In Lake Valley one of the stops for teamsters and stagecoaches was Yank’s Station, established by Ephraim “Yank” Clement in 1859. The historical building is gone, but there is still a business in Meyers named Yank’s Station; it’s a shopping center.

Friday’s Station, built in 1859 by Martin K. “Friday” Burke and James Washington Small, is still standing. A search of the Internet reveals it is on the fifth green of Edgewood Tahoe Golf Course. Edgewood is one of my favorite places to dine when we go to Tahoe. Great view, great food and prices that will not break the bank.
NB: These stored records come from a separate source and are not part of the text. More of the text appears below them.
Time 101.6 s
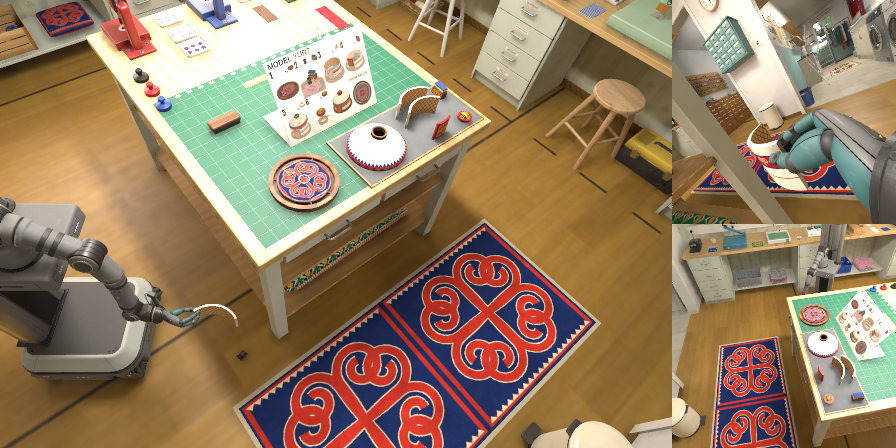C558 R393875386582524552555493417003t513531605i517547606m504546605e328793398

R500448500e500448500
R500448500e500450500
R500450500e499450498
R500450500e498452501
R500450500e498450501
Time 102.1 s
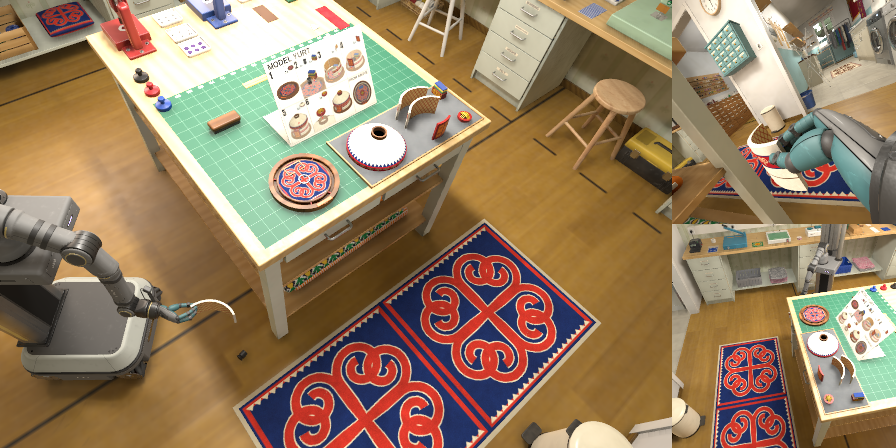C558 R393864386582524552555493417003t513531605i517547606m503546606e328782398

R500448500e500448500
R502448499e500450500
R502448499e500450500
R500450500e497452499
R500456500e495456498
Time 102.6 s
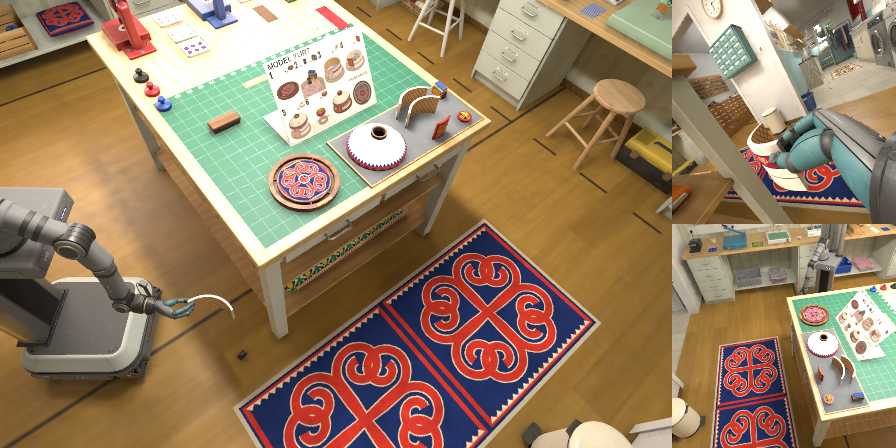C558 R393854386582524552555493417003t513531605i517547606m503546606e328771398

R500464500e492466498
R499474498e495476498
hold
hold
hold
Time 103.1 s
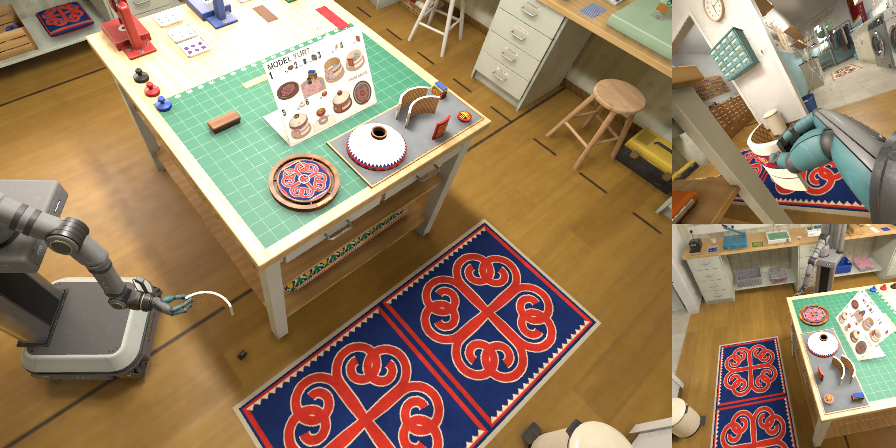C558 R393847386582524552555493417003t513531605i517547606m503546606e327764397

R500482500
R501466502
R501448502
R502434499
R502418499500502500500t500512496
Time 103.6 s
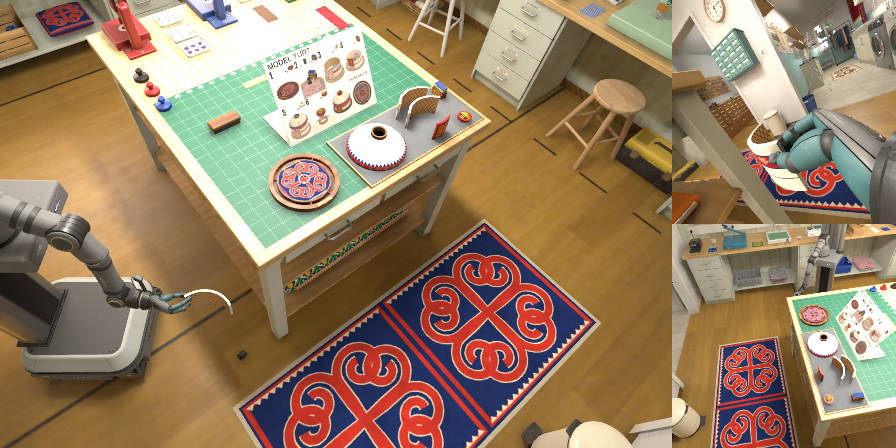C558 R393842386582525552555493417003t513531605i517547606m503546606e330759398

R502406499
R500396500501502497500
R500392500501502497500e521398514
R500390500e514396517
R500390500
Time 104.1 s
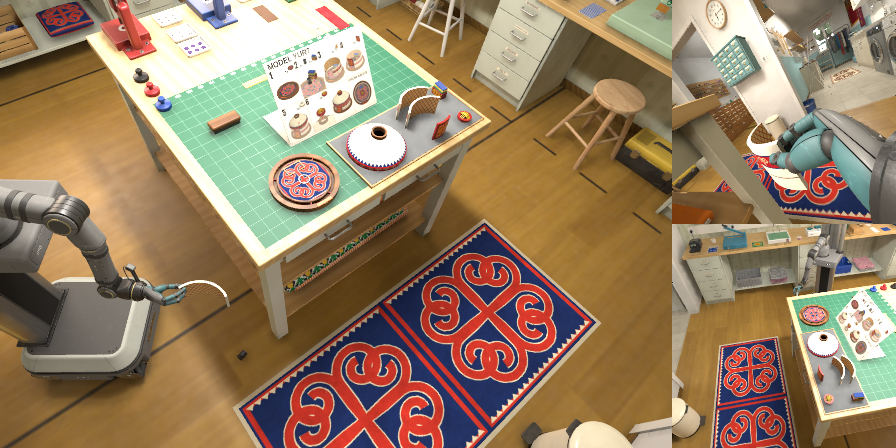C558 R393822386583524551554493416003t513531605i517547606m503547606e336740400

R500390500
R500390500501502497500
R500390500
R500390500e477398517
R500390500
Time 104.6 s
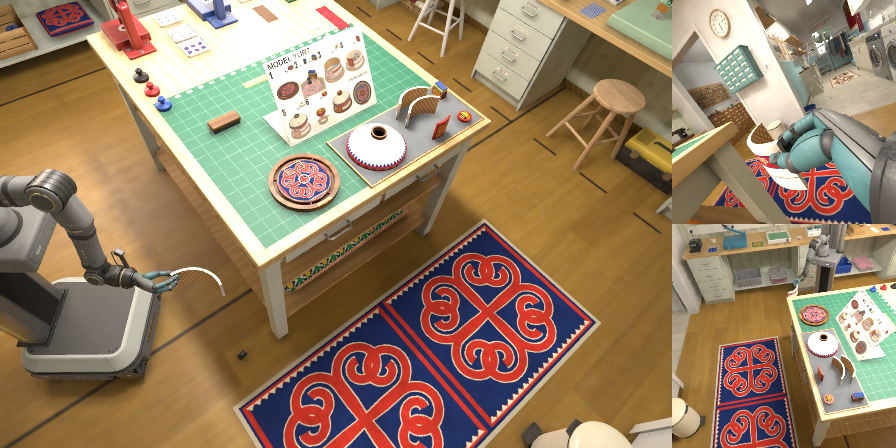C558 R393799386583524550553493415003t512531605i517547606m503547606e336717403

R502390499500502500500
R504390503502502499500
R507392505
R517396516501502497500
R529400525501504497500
In fact, one of its longtime waiters is originally from Rescue. Now I’m going to have to hunt down Friday Station.

Another old building still standing is the Osgood Toll House. Reputed to be the oldest building in Lake Tahoe, it was like all the other buildings mentioned above, built in 1859. Nehemiah Osgood was hired by Kingsbury and McDonald to build the Osgood Grade from Lake Valley to Echo Summit. “The typical toll was 5 cents per animal and 6 bits for men and their wagons,” according to the Website, Tahoe Arts and Mountain Culture.

The most interesting thing about the Osgood Toll House was it was located between Osgood Grade and Echo Creek next to the road to Luther Pass (Highway 89). In 1911, the Echo Lake Dam collapsed and flooded Lake Valley, knocking the Osgood Toll House off its foundation.
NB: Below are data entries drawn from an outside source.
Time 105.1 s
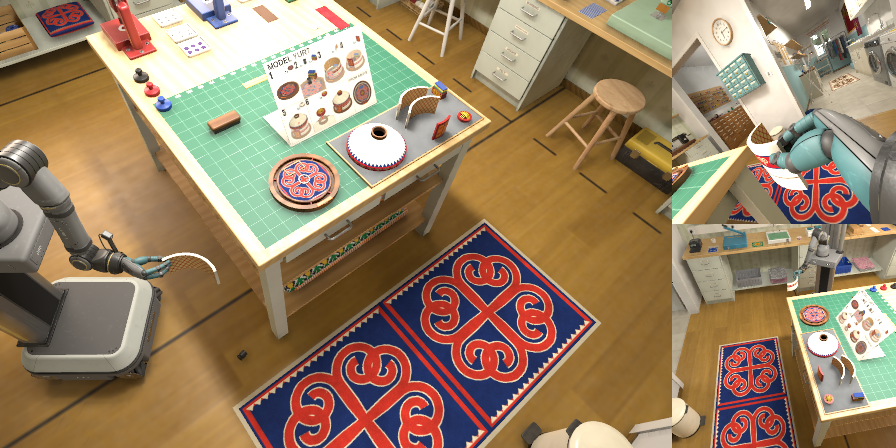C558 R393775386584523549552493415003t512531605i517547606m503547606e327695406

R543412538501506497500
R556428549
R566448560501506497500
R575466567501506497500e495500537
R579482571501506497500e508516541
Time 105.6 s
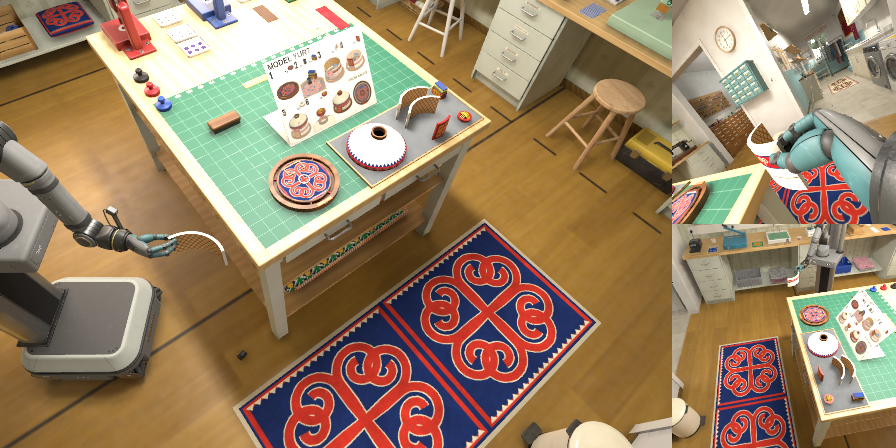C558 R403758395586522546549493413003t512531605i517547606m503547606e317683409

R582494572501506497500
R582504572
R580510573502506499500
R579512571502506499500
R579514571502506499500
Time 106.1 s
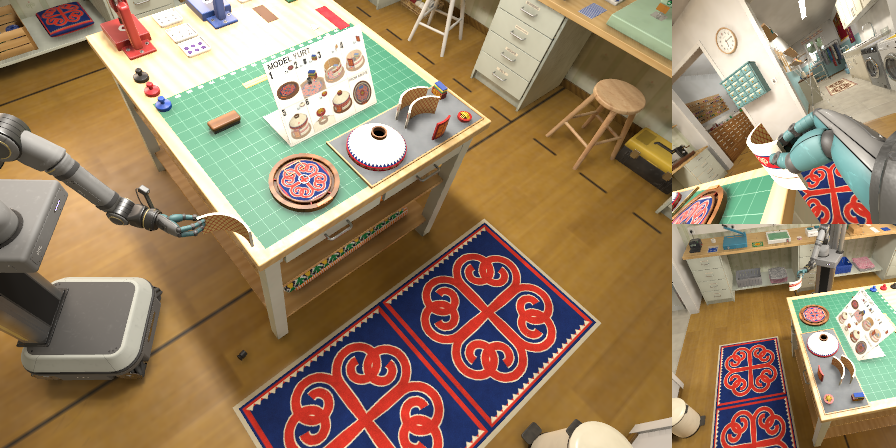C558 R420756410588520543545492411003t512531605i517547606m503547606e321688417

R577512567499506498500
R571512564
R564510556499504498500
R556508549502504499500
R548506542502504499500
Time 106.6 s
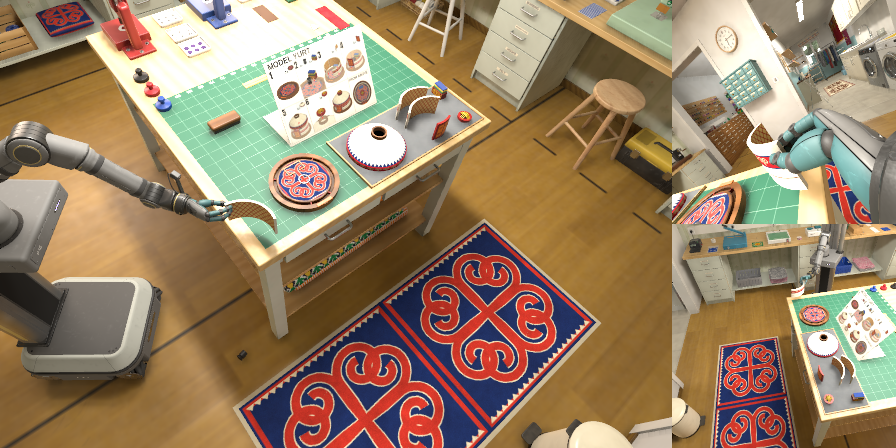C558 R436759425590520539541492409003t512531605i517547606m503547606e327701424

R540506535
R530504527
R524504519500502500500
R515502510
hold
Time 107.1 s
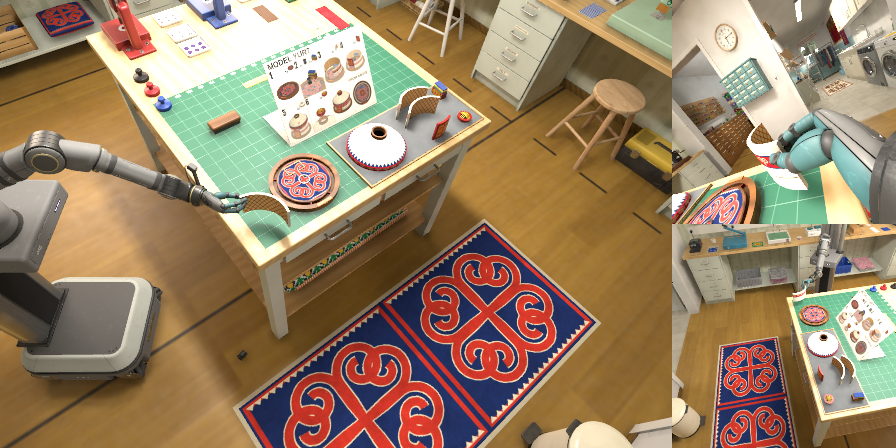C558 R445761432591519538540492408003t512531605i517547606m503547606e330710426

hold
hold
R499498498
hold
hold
Echo Lake’s dam and canal system was part of the more than 23 miles of flumes and canals built by the El Dorado Water and Deep Gravel Mining Co. in 1876. That outfit also hired Chinese workers to build a 1,058-foot-long tunnel underneath Echo Summit, according to the book. When Echo Lake dam gave way June 9, 1911, according to the book, it let loose a wall of water 20 to 100 yards wide and 1,000 feet high “cascading over Echo Summit.” It washed buildings in Meyers off their foundations, including the Osgood Toll House, which was relocated to Meyers. The flooded area included the Celio ranch, which had used the tool house for storage. A Celio descendant retired not too long ago as superintendent of the county road crew and lives across the valley from us in the vicinity of the Indian casino.

The Celio family moved the Osgood Toll House to the museum in South Lake Tahoe in 1974. It can be seen at the corner of Highway 50 and Rufus Allen Boulevard.
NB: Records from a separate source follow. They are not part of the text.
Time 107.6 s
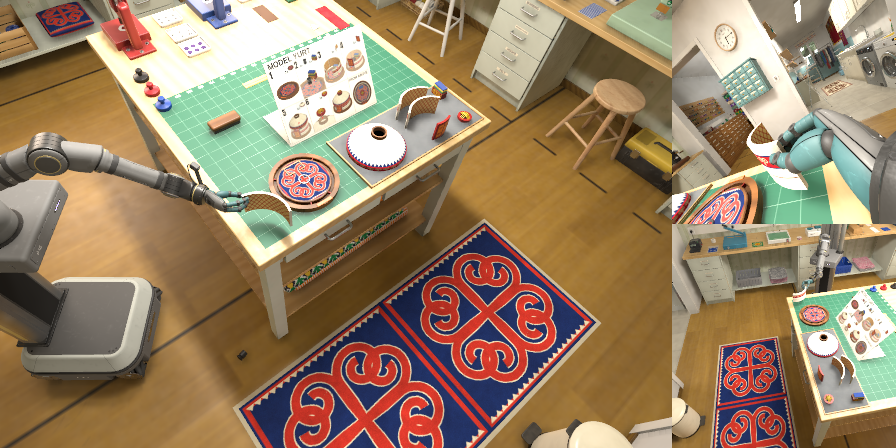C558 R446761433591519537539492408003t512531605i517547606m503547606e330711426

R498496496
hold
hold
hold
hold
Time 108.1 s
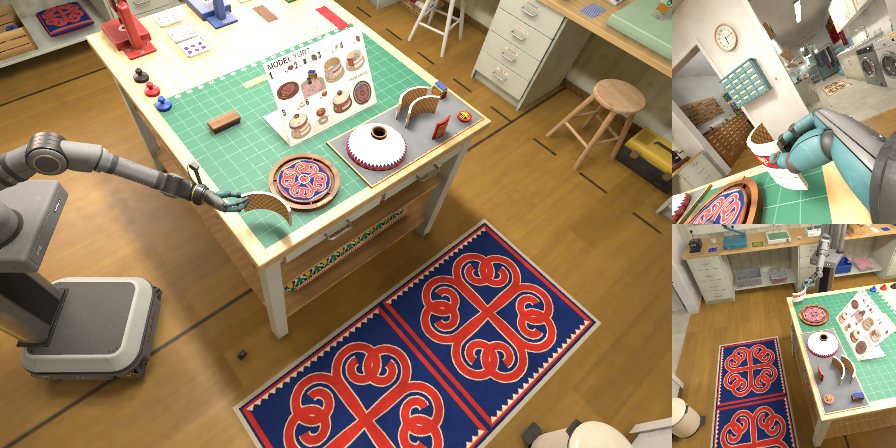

The dam was rebuilt in 1928 by Western States Electric Co. In 1992, PG&E rebuilt it as a concrete structure, according to Jake Eymann, dam engineer for the El Dorado Irrigation District. Western States had raised all the dams for Echo Lake, Lake Aloha, Silver Lake and Caples Lake. In 1999, EID bought the whole project that had originally been built in 1876, and improved by Western States and later PG&E. The Federal Energy Regulatory Commission designated it Project 184. EID now operates Project 184, which includes a 21-megawatt powerhouse, 15,080 acre-feet of domestic water and another 17,000 acre-feet of potable water rights.

The project has provided enough water to keep Sly Park from turning into a mud puddle after two dry years, with the rain season of 2013-14 being the fourth driest on record.

The Echo Lake flood on 1911 is a cautionary tale about the danger of dam failure and the importance of being on the safe side when it comes to dams.